Caryl Phillips' new book Foreigners is a hybrid of reportage, fiction, and historical fact that tells the stories of three black men whose lives speak resoundingly to the place and role of the foreigner in English society.
Together Caryl Phillips and Ian Buruma will discuss notions of identity, belonging, race, class, anti-semitism, and faith and Islam, which affect present-day Europe, reflecting on how these issues are examined in literature and the broader culture- New York Public Library
Bio
Ian Buruma
Ian Buruma is an Anglo-Dutch writer and academic. Much of his work focuses on Asian culture, particularly that of 20th-century Japan.
He was born in the Netherlands, to a Dutch father and English Jewish mother. He studied Chinese literature and then Japanese film at Nihon University in Tokyo. He has held a number of editorial and academic positions and has contributed numerous articles to the New York Review of Books.
He has held fellowships at the Woodrow Wilson International Center for Scholars, Washington, D.C and St. Antony's College, Oxford. In 2003, he became Luce Professor of Democracy, Human Rights & Journalism at Bard College, New York.
Caryl Phillips
Caryl Phillips was born in St.Kitts and came to Britain as a baby. He grew up in Leeds, and studied English Literature at Oxford University.
Phillips began writing for the theatre. His plays include Strange Fruit (1980), Where There is Darkness (1982) and The Shelter (1983). He won the BBC Giles Cooper Award for Best Radio Play of the year with The Wasted Years (1984).
He has written many dramas and documentaries for radio and television, including, in 1996, the three-hour film of his own novel The Final Passage. He wrote the screenplay for the film Playing Away (1986), and his screenplay for the Merchant Ivory adaptation of V.S.Naipaul's The Mystic Masseur (2001) won the Silver Ombu for best screenplay at the Mar Del Plata film festival in Argentina.
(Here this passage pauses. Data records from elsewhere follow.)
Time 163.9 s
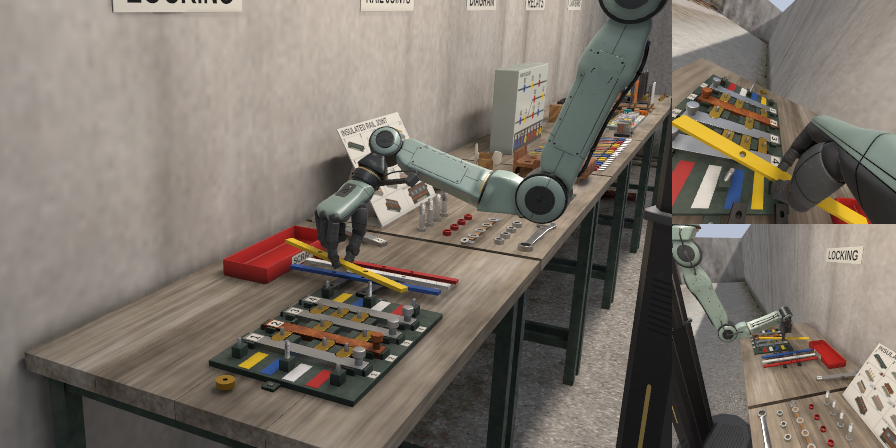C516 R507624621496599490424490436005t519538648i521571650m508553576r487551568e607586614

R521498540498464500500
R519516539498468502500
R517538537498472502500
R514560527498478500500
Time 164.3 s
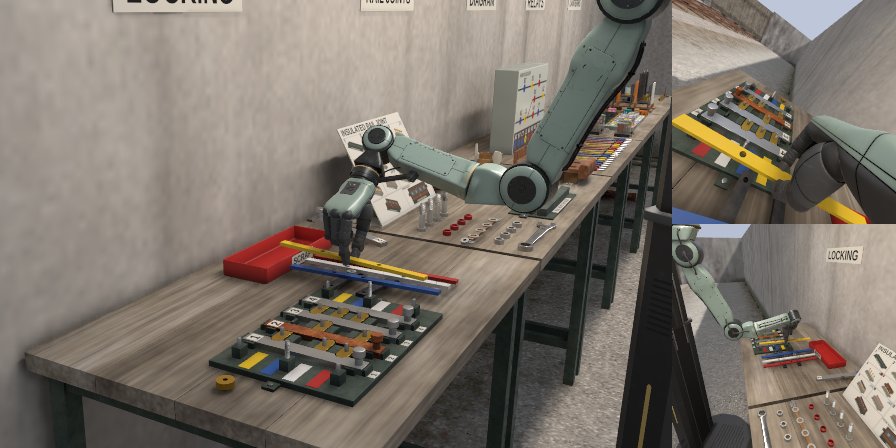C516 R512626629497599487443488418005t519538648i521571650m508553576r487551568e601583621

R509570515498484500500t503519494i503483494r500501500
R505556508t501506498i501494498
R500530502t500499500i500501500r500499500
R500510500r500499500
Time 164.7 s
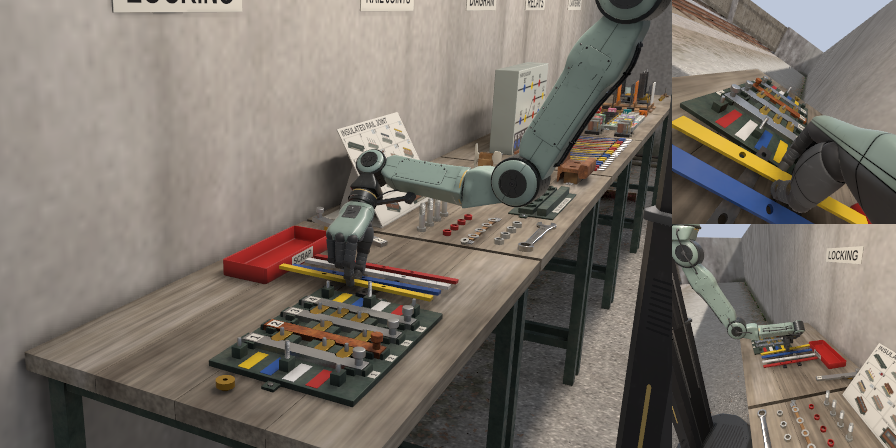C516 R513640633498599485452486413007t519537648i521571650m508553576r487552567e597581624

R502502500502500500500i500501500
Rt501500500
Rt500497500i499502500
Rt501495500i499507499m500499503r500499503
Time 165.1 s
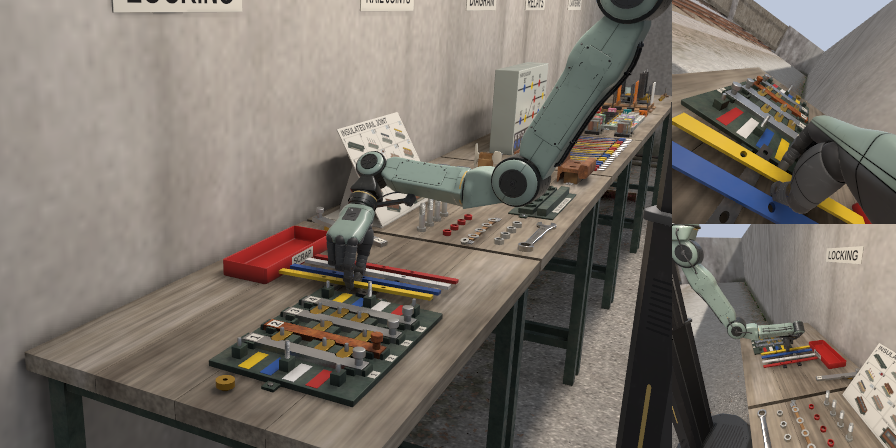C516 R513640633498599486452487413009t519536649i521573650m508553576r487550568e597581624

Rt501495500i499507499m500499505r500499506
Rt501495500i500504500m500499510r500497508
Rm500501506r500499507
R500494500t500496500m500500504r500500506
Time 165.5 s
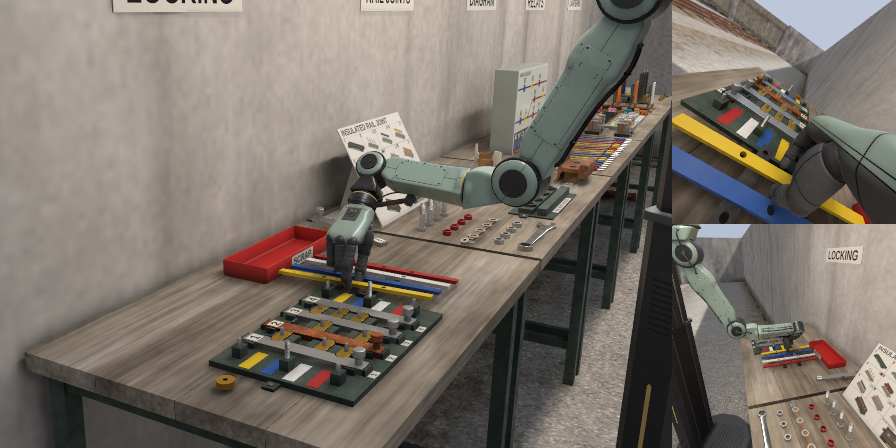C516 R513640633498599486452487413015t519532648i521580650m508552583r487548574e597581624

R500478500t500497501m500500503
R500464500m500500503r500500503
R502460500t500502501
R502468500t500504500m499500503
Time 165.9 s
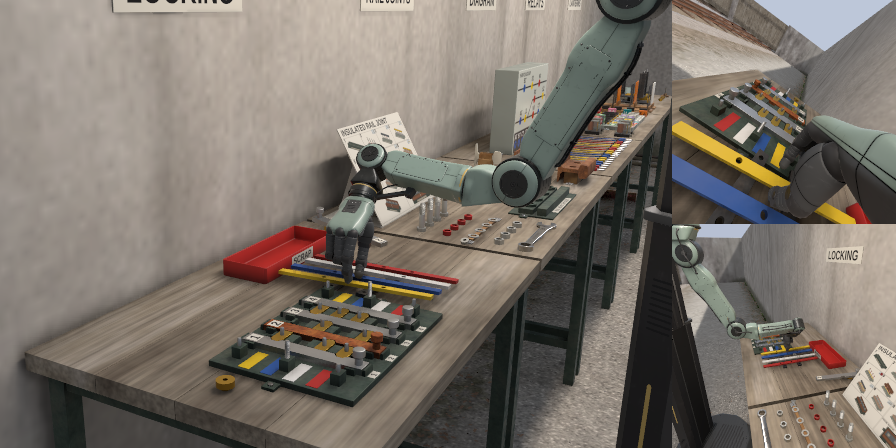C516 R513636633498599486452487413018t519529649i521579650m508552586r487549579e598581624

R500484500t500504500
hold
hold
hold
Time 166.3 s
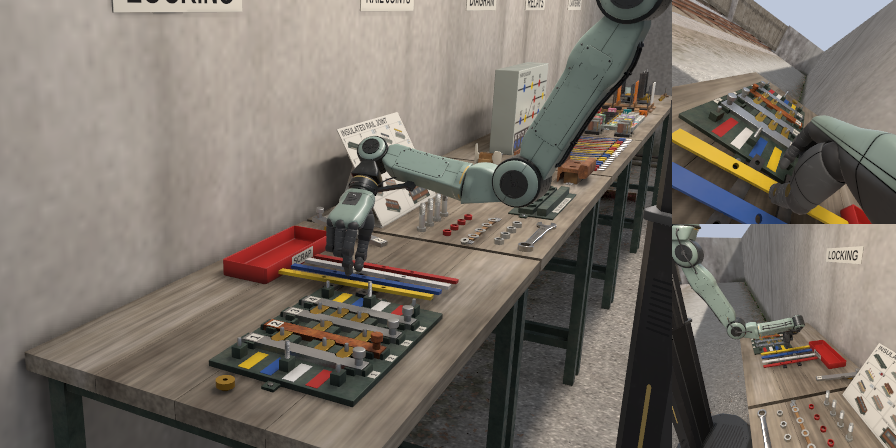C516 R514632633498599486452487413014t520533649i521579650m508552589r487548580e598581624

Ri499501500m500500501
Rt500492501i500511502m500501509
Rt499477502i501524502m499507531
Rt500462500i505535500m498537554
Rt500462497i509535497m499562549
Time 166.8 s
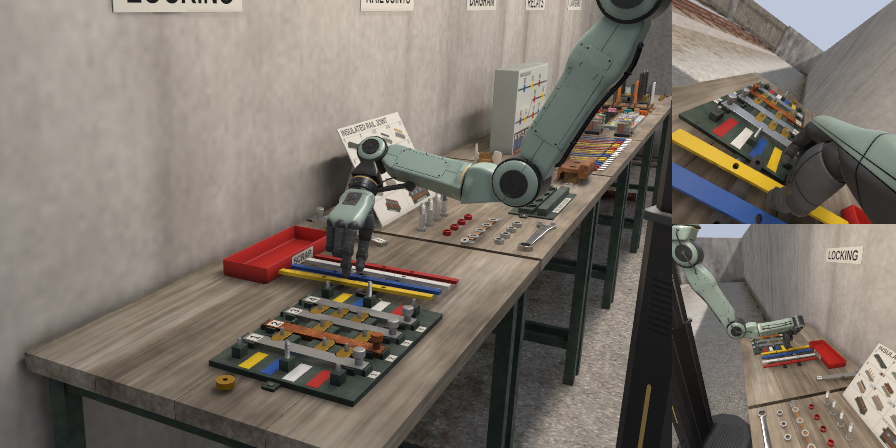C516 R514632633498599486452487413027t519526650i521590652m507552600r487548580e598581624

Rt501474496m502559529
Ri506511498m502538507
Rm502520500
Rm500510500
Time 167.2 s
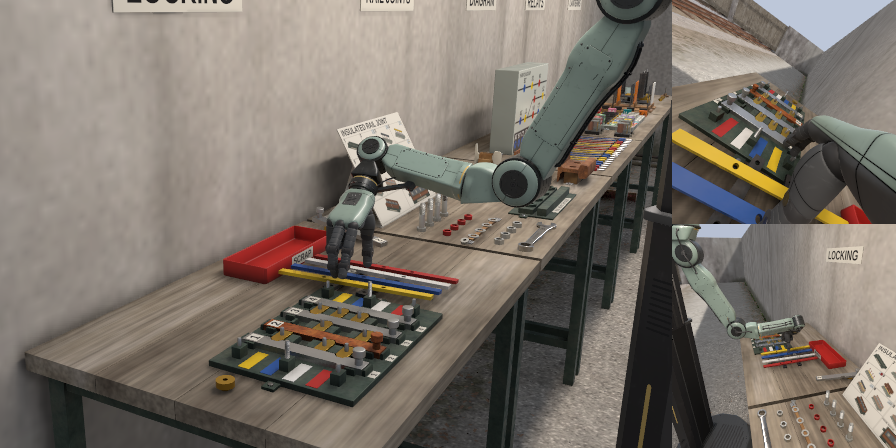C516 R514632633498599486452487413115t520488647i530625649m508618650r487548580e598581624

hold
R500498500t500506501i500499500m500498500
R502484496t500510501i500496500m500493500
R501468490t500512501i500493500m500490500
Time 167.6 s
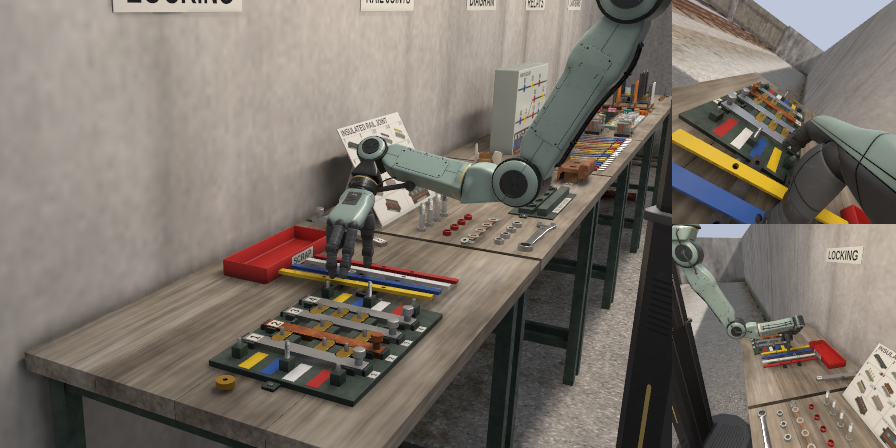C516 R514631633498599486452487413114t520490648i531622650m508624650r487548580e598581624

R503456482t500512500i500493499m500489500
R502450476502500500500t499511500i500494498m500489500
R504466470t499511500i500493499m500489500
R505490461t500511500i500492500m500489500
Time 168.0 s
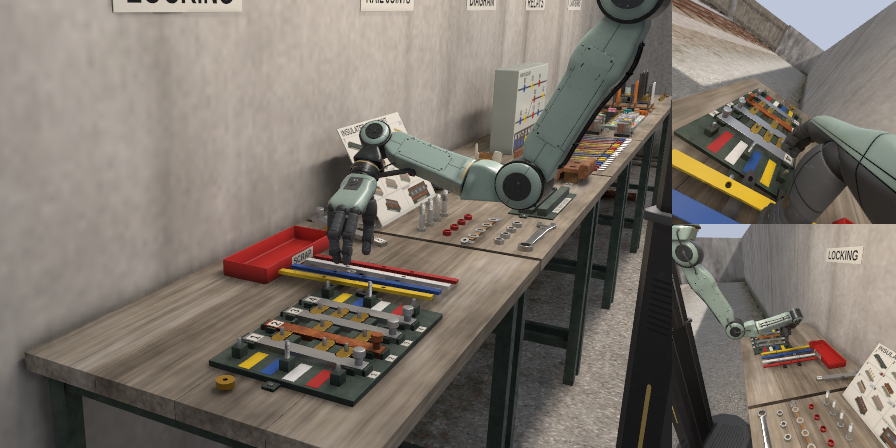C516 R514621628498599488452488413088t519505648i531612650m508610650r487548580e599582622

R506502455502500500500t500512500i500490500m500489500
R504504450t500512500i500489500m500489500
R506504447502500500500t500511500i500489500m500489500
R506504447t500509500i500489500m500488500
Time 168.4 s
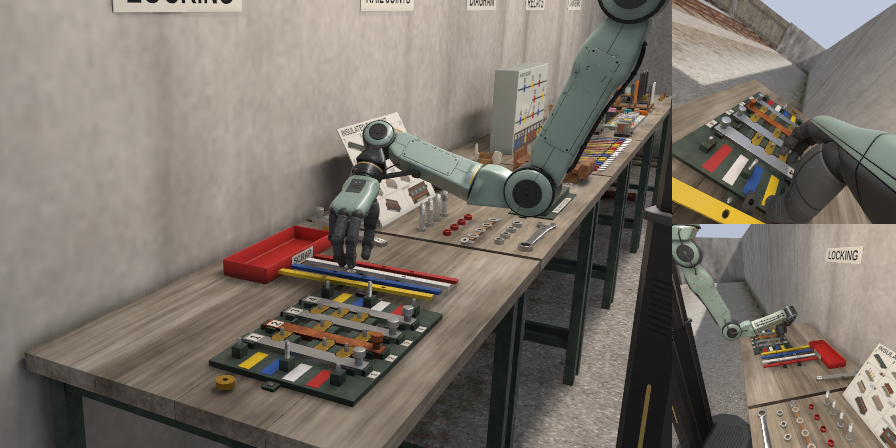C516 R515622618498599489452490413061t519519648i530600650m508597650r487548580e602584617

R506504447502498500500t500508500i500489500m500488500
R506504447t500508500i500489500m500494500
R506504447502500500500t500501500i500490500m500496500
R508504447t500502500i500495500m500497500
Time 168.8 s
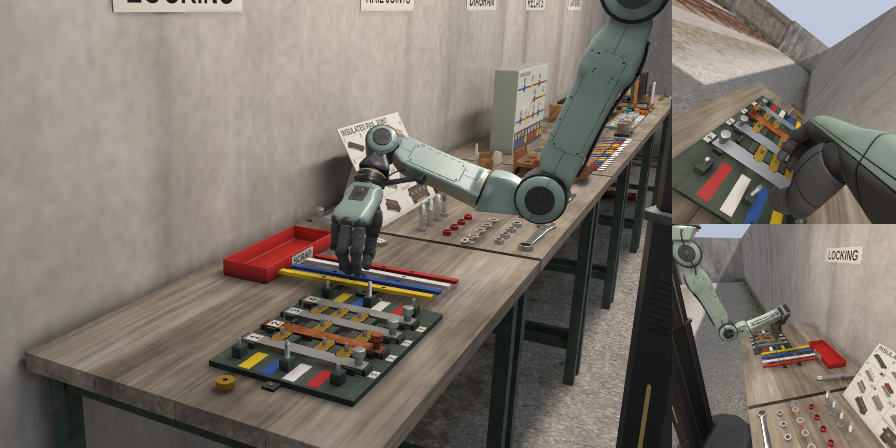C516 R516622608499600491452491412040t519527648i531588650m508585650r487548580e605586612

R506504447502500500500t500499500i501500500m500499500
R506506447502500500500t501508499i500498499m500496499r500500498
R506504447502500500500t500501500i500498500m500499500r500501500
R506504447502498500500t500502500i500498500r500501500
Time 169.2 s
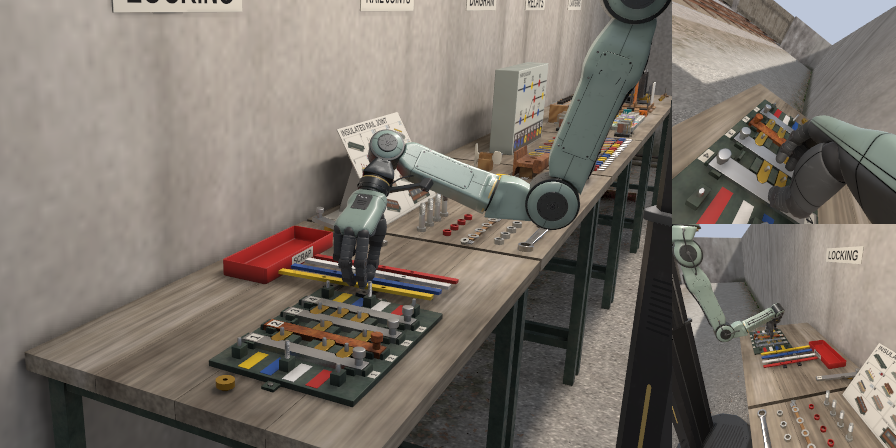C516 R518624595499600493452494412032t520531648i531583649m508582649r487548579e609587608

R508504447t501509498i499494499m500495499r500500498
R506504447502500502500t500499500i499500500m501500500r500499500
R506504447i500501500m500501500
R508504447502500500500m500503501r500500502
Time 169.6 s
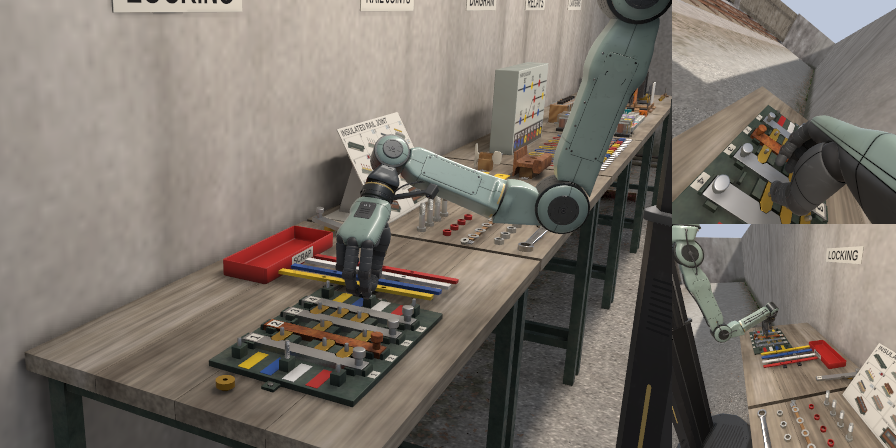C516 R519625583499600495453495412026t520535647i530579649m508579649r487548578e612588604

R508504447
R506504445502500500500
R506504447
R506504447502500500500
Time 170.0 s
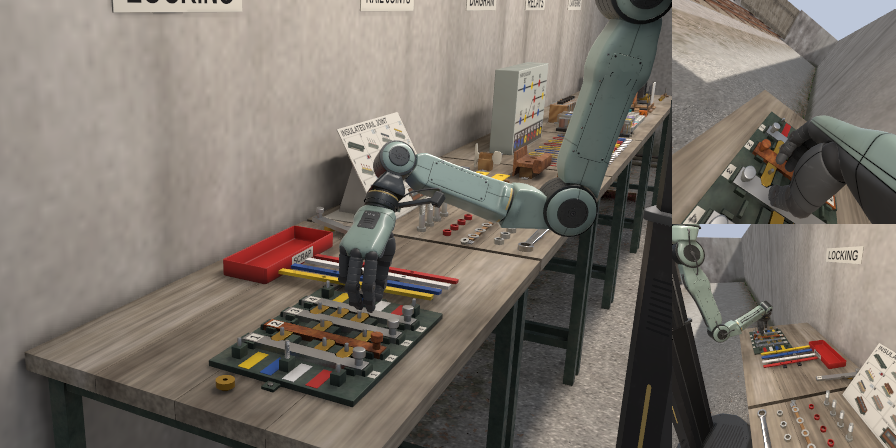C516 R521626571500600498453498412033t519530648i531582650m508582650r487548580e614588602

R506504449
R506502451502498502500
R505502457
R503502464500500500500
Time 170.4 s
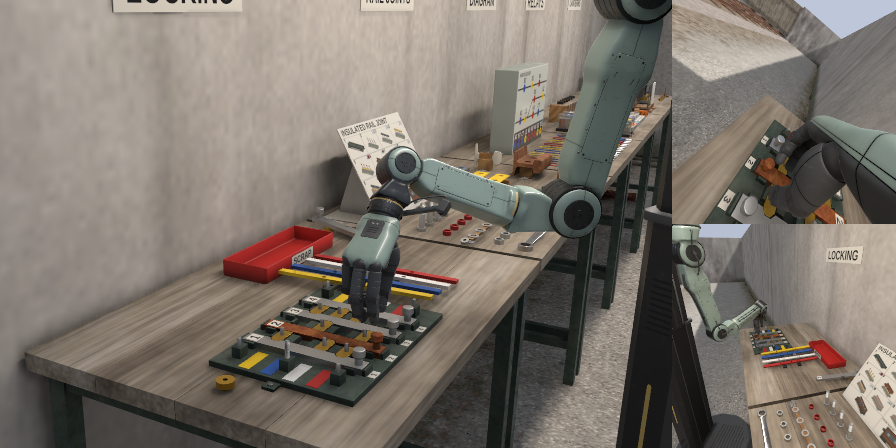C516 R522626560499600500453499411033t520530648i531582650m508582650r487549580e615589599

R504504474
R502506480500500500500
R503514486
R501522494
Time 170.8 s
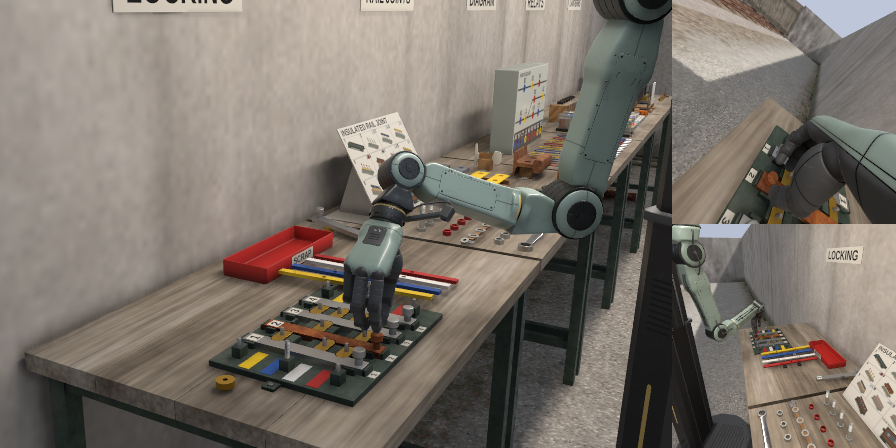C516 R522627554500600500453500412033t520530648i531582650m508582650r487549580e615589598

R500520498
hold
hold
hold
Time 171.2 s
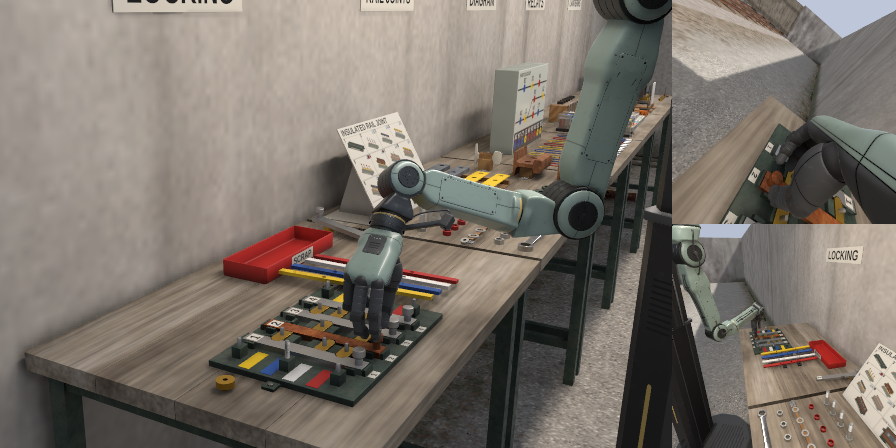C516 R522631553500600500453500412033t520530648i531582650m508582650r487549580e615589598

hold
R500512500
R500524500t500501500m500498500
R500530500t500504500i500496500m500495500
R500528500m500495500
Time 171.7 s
His novels are: The Final Passage (1985), A State of Independence (1986), Higher Ground (1989), Cambridge (1991), Crossing the River (1993), The Nature of Blood (1997), A Distant Shore (2003) and Dancing in the Dark (2005). His non-fiction includes The European Tribe (1987), The Atlantic Sound (2000), and A New World Order (2001).
He is the editor of two anthologies: Extravagant Strangers: A Literature of Belonging (1997) and The Right Set: An Anthology of Writing on Tennis (1999). His work has been translated into over a dozen languages.
He was named Sunday Times Young Writer of the Year in 1992 and was on the 1993 Granta list of Best of Young British Writers. His literary awards include the Martin Luther King Memorial Prize, a Guggenheim Fellowship, a British Council Fellowship, a Lannan Foundation Fellowship, and Britain's oldest literary award, the James Tait Black Memorial Prize for Crossing the River, which was also shortlisted for the 1993 Booker Prize.
A Distant Shore won the 2004 Commonwealth Writers Prize; Dancing in the Dark won the 2006 PEN/Beyond the Margins Award. He is a fellow of the Royal Society of Literature.
He has taught at universities in Ghana, Sweden, Singapore, Barbados, India, and the United States, and in 1999 was the University of the West Indies Humanities Scholar of the Year. In 2002-03, he was a fellow at the Centre for Scholars and Writers at the New York Public Library.
Formerly Henry R. Luce Professor of Migration and Social Order at Columbia University, he is presently professor of English at Yale University. He is an honorary fellow of The Queen's College, Oxford University.
A regular contributor to The Guardian and The New Republic, his latest book Foreigners was published in 2007.
Caryl Phillips and Ian Buruma discuss the history of the Holocaust in Europe and the ideological implications of being forced to display one's formerly hidden identity.
Caryl Phillips talks about the humbling benefits of anonymity for artists in New York City. He and Ian Buruma also examine the struggles faced by Muslim immigrants in Europe as they try to both assimilate and forge their own identity.
Ian Buruma and Caryl Phillips recall that most immigrants in the past aspired to assimilate into mainstream culture. Now, a sizable minority of Muslim immigrants seek to remain antagonistically disparate. They discuss what could be driving today's young European Muslims to extremism.
This is an interesting discussion of european identity and culture. It also provides an outline of a clear way to look at other groups. The video production, itself, leaves much to be desired and can teach in that way. Camera focus never changes. Sound is on the level of carrying the mic to the speaker and arriving too late to catch the whole question. Background for the video could have a curtin with pictures of the author's books. Nothing is there.